I’d recommend going back and reviewing inheritance & polymorphism in C++, as well as classes & namespaces.

newButton was just some pseudo code, I wish I could be of more assistance but I’m taking a moment to post a more complete snippet. Please note this isn’t compiled, this is just a general overview so perhaps you can find your issue.

.h example:

class ComponentClass
:   public Component,
    public Button::Listener
{
public:
    
    /** */
    ComponentClass();
    
    /** */
    ~ComponentClass();

    /** */
    void paint(Graphics& g) override;
    
    /** */
    void resized() override;
    
private:
    
    /** */
    void buttonClicked(Button* inButton) override;
    
    std::unique_ptr<TextButton> mButton;
};

.cpp example

ComponentClass::ComponentClass {
    mButton.reset(new TextButton());
    mButton->setButtonText("PWR");
    mButton->setClickingTogglesState(true);
    mButton->addListener(this);
    addAndMakeVisible(mButton.get());
}

void ComponentClass::paint(Graphics& g)
{

}

/** */
void ComponentClass::resized()
{

}
    
/** */
void ComponentClass::buttonClicked(Button* inButton)
{
DBG("BUTTON CLICK RECEIVED!")
}

Good luck!

@cpr was right, I read your post a bit too quick. However, one of your issues still is that you are mixing base & derived classes. This piece of code won’t work:

void buttonClicked(TextButton* inButton)
    {
        if (inButton == &button1)
        {
            processor.channel += 1;
        }
    }

If you look at the Button::Listener docs, you’ll see that the function signature for the virtual function buttonClicked you are overriding is slightly different:

void buttonClicked (Button*)

As I said, the Button class is supposed to manage behaviour for ALL KINDS of buttons. And so is the Button::Listener. Therefore, the argument is a pointer to the base class Type Button* and NOT the specific type TextButton*. As function signatures slightly differ, the compiler sees your version as a different function and misses your implementation of buttonClicked. Your PluginEditor class becomes malformed and all kinds of strange compiler errors may arise.

So you should change your function signature first. Inside the function body, you can still compare the Button* pointer passed in to the memory address of your TextButton member, as a TextButton is a subclass of a general Button. You could now theoretically also add a second button of the type DrawableButton, make your class a listener to this button too and you’ll get callbacks for both buttons here, although they are of a different type. This wouldn’t work if the buttonClicked function would take a TextButton* pointer.

I hope this got a bit clearer now. I’d recommend you as well to have a look at inheritance in C++.

Note: There might still be other errors with your code that trigger errors, so no guarantee that it solves all your problems, but at least this one is obvious from your code snippet

1 Like

Thank you for your help everyone, I got it producing the same results as the .onClick function by changing all my “TextButton” function pointers to regular Buttons, and now I realize what the real issue is. My GUI stops updating/responding after the Juce logo fades away, unless I open/close the VST wrapper or minimize/reopen the plugin, and then it registers all the previous button presses since it froze, and then freezes again. (These issues are occurring in FL Studio, I haven’t tested it in other DAWs yet).

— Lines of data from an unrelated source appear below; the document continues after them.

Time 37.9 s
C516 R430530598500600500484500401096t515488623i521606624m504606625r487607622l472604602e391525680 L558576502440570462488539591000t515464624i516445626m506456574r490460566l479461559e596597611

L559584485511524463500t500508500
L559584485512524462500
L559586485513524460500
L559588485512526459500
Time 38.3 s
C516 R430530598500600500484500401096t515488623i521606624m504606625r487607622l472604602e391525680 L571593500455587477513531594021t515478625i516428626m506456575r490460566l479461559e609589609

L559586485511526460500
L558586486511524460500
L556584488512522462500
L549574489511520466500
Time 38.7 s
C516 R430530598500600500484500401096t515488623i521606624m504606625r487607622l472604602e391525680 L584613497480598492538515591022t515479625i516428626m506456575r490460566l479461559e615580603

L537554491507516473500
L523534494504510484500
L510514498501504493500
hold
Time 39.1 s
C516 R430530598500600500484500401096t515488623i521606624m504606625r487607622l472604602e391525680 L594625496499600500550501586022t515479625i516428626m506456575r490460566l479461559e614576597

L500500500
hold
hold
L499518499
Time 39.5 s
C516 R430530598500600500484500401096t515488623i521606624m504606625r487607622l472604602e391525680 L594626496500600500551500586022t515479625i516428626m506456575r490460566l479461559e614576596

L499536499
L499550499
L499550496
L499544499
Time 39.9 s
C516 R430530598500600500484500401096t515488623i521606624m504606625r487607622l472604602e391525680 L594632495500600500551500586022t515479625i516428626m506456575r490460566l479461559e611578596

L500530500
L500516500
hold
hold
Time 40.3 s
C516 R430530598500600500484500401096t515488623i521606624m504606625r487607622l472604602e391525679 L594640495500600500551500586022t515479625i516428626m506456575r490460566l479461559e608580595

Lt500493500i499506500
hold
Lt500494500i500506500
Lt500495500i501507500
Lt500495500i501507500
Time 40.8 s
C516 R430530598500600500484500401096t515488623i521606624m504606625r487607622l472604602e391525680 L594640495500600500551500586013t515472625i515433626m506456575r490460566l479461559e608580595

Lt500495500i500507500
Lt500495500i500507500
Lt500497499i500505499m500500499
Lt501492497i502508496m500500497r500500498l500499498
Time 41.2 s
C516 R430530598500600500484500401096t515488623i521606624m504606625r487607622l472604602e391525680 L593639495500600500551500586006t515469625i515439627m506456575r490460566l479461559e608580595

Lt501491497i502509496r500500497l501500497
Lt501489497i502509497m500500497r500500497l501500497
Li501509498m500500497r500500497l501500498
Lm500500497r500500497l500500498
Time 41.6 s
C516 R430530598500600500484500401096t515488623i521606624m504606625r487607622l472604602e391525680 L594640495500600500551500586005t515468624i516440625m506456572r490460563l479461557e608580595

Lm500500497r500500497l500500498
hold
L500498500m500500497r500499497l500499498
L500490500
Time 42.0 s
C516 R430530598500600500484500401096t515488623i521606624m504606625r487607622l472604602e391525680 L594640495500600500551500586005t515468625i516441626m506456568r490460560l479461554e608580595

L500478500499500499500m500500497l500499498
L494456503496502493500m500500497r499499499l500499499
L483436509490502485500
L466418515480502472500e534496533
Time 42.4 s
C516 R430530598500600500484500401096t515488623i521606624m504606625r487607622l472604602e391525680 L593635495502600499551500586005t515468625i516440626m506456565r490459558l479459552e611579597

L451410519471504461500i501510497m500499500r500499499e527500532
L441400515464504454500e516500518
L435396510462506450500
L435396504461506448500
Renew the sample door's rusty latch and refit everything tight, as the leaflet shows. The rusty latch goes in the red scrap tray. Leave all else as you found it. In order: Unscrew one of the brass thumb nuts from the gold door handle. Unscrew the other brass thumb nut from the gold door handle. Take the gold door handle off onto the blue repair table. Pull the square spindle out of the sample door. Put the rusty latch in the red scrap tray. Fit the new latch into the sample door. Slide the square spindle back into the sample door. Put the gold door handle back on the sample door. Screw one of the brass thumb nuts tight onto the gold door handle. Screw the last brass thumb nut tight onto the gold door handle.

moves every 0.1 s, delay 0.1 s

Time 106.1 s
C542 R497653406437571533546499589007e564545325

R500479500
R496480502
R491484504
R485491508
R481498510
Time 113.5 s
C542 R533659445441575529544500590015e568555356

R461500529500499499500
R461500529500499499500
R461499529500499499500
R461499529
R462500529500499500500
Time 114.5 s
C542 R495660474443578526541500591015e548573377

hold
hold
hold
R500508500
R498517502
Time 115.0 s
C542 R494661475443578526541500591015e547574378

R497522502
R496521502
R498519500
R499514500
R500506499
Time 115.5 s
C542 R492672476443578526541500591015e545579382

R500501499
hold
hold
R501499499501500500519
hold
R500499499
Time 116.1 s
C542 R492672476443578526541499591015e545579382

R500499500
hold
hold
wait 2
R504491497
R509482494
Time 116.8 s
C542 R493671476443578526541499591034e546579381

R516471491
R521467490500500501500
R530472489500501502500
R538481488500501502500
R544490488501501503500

Final update: I discovered the repaint(); function. Calling that every time a button is pressed fixes the issues I was having. I guess sliders do it automatically, but buttons don’t?

They do if you didn’t override the mouse functions like mouseDown, mouseUp etc.

I guess you tried a lot on that class, time to take the learned to a clean start.

Only override set your lambda to onClick or ButtonListener::buttonClicked() as described in the various answers. See if that works as expected and then add bit by bit.